Beni culturali, Nft per raccogliere fondi e allargare il pubblico
Gli impalpabili Nft possono diventare un tesoretto molto concreto per i musei, a corto di risorse e penalizzati da questi due anni di pandemia. Ma come ricavarne valore? Se per le opere native digitali contemporanea gli artisti sono i detentori dei diritti, come si può muovere un’istituzione culturale chiamata a tutelare un bene culturale che è patrimonio collettivo? La prima questione riguarda la digitalizzazione e i suoi costi perché il presupposto degli Nft (non fungible token) è creare una copia digitale.
«Il nostro processo prevede la scansione 3D delle opere e la generazione di “un’immagine univoca virtuale” basata su dati metrici. Questi asset digitali vengono notarizzati su blockchain. Le scansioni che facciamo nel tempo della stessa opera vengono riportate alla stessa immagine univoca virtuale e confrontate tra loro: algoritmi di identificazioni colgono le differenze per permettere di risalire alle cause. Informazioni fondamentali per il monitoraggio preventivo sulla stato di conservazione delle opere» spiega Danilo Rea, ceo e co-fondatore di Werea Srl, startup che ha lanciato AerariumChain, per generare valore per i musei, le istituzioni e tutti i custodi di opere d’arte e che vanta partnership con il Museo Egizio, Palazzo Reale di Milano, Museo Diocesano di Mantova.
Con Nft una quota a favore dell’ecosistema
«Offriamo ai musei un servizio di monitoraggio basato sulle scansioni 3D esteso a tutta la collezione. Questo servizio è ora accessibile anche alle istituzioni che non hanno budget, grazie agli Nft» aggiunge Rea. AerariumChain infatti propone gratuitamente il servizio di scansione se il museo emette NftMicro – pensati proprio per i musei che non possono vendere la proprietà dell’opera – dove una piccola quota dell’emissione va a sostegno dell’ecosistema. Il marketplace sarà lanciato nell’estate.
Werea ha appena conquistato la fiducia di Borderless Capital e Fondazione Social Venture Giordano Dell’Amore che investono rispettivamente 252mila e 70mila euro in equity, per un aumento di capitale complessivo pari a 322mila euro su una valutazione pre-money di tre milioni.

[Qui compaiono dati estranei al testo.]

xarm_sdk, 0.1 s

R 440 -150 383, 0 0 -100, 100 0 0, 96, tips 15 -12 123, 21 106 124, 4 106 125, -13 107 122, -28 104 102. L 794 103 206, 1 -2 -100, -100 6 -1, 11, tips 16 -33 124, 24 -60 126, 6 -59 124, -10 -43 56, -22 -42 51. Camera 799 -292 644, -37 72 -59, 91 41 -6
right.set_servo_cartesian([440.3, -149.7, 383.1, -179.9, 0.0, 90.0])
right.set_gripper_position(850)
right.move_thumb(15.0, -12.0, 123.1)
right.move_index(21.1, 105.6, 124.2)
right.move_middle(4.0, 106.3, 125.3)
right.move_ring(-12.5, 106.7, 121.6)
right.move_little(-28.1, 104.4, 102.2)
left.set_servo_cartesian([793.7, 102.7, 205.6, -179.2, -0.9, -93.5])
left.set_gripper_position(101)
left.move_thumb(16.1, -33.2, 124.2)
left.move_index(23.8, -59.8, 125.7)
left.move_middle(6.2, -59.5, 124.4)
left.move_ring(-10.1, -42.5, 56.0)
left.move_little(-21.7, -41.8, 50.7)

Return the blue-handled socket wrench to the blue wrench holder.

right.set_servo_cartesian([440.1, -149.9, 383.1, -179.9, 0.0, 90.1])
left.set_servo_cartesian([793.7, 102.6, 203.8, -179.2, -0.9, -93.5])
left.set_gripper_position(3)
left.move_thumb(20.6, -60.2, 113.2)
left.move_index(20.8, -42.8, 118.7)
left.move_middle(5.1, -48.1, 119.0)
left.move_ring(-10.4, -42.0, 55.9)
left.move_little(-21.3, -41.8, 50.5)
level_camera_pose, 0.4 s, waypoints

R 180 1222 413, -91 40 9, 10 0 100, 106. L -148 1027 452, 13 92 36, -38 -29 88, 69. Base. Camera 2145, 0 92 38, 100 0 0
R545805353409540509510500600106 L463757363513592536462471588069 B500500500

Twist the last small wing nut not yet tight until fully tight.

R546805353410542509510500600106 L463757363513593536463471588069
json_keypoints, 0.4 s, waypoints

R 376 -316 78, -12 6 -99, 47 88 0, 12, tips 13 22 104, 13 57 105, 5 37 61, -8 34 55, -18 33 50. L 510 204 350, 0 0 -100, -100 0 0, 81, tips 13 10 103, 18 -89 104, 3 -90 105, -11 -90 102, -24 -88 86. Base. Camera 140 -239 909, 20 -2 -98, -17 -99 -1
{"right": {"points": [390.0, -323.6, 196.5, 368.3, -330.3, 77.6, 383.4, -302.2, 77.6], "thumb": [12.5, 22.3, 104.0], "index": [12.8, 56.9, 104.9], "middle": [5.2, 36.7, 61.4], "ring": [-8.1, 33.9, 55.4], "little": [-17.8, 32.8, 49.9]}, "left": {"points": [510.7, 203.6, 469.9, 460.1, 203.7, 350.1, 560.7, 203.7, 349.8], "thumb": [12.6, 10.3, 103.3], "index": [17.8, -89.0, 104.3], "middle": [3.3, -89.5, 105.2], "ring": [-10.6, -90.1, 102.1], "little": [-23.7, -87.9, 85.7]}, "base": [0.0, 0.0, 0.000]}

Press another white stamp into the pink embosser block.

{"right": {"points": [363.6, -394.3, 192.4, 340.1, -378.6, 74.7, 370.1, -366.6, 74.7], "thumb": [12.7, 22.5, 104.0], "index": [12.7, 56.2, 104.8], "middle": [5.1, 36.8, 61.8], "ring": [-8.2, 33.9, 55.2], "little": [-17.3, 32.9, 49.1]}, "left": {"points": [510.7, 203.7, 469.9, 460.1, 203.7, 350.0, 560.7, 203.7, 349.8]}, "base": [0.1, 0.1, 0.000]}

Gamification nel metaverso
«Il nostro approccio agli Nft è partito grazie al grant di Algorand Foundation (blockchain creata dal professore del Mit Silvio Micali, ndr) . Stiamo creando un ecosistema a cui stanno dando il contributo anche realtà come Orrick e Deloitte». La modalità principale di fruizione degli Nft Micro sarà il metaverso: «Vogliamo democraticizzare l’accesso alle opere. Per esempio, permettiamo la creazione di migliaia di NftMicro per ogni opera in modo che chiunque, anche con pochi euro, ne possa acquistare uno per fruire dell’opera nel metaverso, dove implementiamo meccanismi di gamification, creando fonti di entrate per i musei » spiega Rea. Peraltro con queste nuove esperienze virtuali i musei hanno la possibilità di allargare i propri pubblici.
Quali sono i rischi?
Se le potenzialità degli Nft sono ancora da esprimere in ambito museale, altrettanto lo sono i rischi. «Uno degli aspetti fondamentali per l’acquirente di Nft è avere la certezza che chi li emette sia il reale proprietario di quell’opera o la persona autorizzata alla vendita. Peraltro gli Nft lavorando su piattaforma blockchain sono tracciabili, quindi si possono vedere tutti i passaggi di proprietà» puntualizza Valeria Portale, direttrice dell’Osservatorio Blockchain & Distributed Ledger del Politecnico di Milano che assieme a Eleonora Lorenzini, direttrice dell’Osservatorio per i Beni e le attività culturali sta studiando le potenzialità e i rischi dell’applicazione di questa tecnologia al mondo dell’arte e dei beni culturali.
Se nelle opere native digitali l’associazione tra oggetto digitale e token digitale è più facile, cosa succede per le opere fisiche? «Bisogna stare attenti e porsi una serie di domande. Chi è il vero possessore? Chi detiene l’opera fisica o chi ha l’Nft digitale? Va distinto il diritto di proprietà reale e l’attestazione di proprietà digitale» aggiunge Portale. Più facile invece l’Nft per accedere al museo e fidelizzare il visitatore. «Si può pensare agli Nft per sponsorizzare restauri o incentivare le membership in cui l’accesso è regolato dalla detenzione di Nft. Inoltre offrire servizi basati su questo tipo di strumenti può favorire per le istituzioni culturali il contatto con community anche internazionali spesso distanti dai target attuali» conclude Lorenzini.